I’m sure he would deny it, but in his message this man put a gun on a level with the Word made Flesh, God come amongst us. Note that the man had no claim to the gun, it belonged to Jeremy, a machine made of metal, wood and plastic. But its symbolic function was powerful enough to trigger his outrage—to call the destruction of this machine made from the earth, an act of blasphemy. Holiness, reverence and worship was invested in this machine, whose design was solely to cause death.
There are many such symbols, systems and ideas in this world, which serve a God-given purpose but which become idols, controlling the allegiance of people and turning them to the worship of death.
A week ago, a man broke out some windows from his high-rise hotel room and sprayed a crowd with automatic gunfire for ten minutes, killing 58 people and injuring more than 500. From what we have learned so far, Stephen Paddock wasn’t known very well, not even by the two wives and a girlfriend he had lived with. It’s a fair bet that we will come to know much about him and his grievance. Such a grievance couldn’t be proportional to the death and injury he caused—that could only be proportional to emptiness and fury that gives reverence to death over life.

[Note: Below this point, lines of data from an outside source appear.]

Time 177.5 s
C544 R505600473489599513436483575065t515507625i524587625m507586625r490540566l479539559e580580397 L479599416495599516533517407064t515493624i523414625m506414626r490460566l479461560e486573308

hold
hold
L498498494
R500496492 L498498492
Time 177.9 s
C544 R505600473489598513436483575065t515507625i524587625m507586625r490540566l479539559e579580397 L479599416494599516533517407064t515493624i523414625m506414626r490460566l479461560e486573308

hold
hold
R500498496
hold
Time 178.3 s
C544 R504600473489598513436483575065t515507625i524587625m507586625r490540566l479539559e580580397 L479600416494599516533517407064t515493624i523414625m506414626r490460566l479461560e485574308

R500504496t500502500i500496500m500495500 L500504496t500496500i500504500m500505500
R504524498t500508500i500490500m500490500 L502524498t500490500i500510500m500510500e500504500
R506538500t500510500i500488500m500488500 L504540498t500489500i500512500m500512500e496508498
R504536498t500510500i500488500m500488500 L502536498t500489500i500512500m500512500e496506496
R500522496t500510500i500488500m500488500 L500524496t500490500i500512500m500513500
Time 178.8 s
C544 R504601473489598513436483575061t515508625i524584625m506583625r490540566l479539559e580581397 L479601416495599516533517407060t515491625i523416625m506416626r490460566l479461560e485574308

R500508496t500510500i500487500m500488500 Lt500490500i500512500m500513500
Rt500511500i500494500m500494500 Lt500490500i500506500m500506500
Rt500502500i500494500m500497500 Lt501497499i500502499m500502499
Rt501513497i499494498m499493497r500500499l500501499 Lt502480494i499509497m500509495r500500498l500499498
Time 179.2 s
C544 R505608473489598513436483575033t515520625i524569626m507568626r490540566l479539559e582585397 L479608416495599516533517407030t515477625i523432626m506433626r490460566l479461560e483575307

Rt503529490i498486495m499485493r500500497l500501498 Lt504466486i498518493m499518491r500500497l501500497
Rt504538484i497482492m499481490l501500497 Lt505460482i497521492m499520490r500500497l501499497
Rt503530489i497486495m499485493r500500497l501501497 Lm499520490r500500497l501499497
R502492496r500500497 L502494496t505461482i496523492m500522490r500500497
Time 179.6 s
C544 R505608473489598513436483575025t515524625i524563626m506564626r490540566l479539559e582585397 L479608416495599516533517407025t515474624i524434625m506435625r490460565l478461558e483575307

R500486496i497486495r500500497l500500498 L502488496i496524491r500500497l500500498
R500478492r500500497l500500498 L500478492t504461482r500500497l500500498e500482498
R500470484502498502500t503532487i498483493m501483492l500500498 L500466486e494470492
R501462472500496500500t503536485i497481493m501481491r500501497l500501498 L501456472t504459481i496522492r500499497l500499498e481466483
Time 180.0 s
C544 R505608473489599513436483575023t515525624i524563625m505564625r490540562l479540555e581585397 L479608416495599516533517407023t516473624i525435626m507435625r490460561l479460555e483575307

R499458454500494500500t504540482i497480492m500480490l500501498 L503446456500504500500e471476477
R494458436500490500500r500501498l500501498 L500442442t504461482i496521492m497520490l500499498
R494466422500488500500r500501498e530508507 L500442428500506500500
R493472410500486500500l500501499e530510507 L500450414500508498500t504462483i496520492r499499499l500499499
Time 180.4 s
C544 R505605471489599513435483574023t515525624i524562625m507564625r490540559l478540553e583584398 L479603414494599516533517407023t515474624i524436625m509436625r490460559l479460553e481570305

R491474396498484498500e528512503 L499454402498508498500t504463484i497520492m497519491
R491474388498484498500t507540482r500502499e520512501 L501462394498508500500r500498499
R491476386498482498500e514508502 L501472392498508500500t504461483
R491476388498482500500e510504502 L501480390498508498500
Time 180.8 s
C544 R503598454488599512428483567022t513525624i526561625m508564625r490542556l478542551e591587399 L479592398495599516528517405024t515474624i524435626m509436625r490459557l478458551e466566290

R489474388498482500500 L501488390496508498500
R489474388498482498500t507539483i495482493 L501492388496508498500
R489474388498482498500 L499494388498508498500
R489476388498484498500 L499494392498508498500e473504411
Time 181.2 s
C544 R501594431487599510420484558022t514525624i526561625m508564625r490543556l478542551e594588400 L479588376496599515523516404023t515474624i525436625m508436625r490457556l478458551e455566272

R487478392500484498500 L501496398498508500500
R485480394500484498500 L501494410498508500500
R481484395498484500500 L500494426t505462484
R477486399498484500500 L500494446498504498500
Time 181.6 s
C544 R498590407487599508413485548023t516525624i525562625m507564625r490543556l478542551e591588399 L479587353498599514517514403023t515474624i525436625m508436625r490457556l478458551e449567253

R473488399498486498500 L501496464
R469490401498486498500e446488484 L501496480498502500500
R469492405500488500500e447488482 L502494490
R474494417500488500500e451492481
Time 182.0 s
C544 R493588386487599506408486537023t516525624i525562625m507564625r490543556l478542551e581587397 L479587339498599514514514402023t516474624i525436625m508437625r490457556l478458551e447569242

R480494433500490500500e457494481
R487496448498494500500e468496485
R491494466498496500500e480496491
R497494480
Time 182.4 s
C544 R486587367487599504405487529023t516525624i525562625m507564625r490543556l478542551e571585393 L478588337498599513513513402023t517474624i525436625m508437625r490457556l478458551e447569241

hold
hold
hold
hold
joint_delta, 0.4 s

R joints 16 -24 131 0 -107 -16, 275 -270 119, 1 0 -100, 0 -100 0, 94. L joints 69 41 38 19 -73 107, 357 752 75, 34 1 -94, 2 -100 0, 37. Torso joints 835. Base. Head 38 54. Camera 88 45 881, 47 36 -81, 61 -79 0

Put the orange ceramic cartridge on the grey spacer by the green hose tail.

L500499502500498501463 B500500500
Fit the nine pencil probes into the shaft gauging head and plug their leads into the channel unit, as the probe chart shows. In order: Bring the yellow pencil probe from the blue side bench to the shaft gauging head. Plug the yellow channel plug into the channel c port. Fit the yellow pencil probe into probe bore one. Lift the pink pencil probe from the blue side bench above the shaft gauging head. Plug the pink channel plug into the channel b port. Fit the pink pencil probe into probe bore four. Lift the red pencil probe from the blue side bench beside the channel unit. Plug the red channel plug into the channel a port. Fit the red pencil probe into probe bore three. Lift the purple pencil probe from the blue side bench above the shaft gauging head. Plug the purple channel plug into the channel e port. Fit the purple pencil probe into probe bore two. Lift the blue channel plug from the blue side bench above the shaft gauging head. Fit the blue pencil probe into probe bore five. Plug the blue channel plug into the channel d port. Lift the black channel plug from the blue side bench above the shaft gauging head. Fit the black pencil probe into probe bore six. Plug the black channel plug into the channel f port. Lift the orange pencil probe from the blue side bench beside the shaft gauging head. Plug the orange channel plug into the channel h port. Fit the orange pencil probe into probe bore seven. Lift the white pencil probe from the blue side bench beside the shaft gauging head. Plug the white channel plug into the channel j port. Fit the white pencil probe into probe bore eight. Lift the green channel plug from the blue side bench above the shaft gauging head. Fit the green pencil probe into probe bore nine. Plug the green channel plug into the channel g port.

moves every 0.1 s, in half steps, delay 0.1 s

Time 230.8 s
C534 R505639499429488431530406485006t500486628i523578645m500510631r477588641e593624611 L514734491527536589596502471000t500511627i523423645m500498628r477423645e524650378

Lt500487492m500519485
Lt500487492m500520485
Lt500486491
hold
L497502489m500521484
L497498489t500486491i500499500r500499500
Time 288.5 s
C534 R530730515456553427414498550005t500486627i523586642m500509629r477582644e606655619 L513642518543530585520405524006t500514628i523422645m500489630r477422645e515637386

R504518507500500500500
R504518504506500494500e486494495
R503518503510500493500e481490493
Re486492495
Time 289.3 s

Idolatry is commitment to powers that are contrary to life, contrary to God—gaming this world by using the power of death to get an advantage.
. It is the God of Life who brought the children of Israel out of slavery in Egypt. It is the God of life that brought Jesus into this world to proclaim his mercy and compassion. If is the God of life that raised Jesus from the dead and who makes life, compassion, justice and peace possible for all his people. Do not join with those who make idols in our time, and do not bow down to them.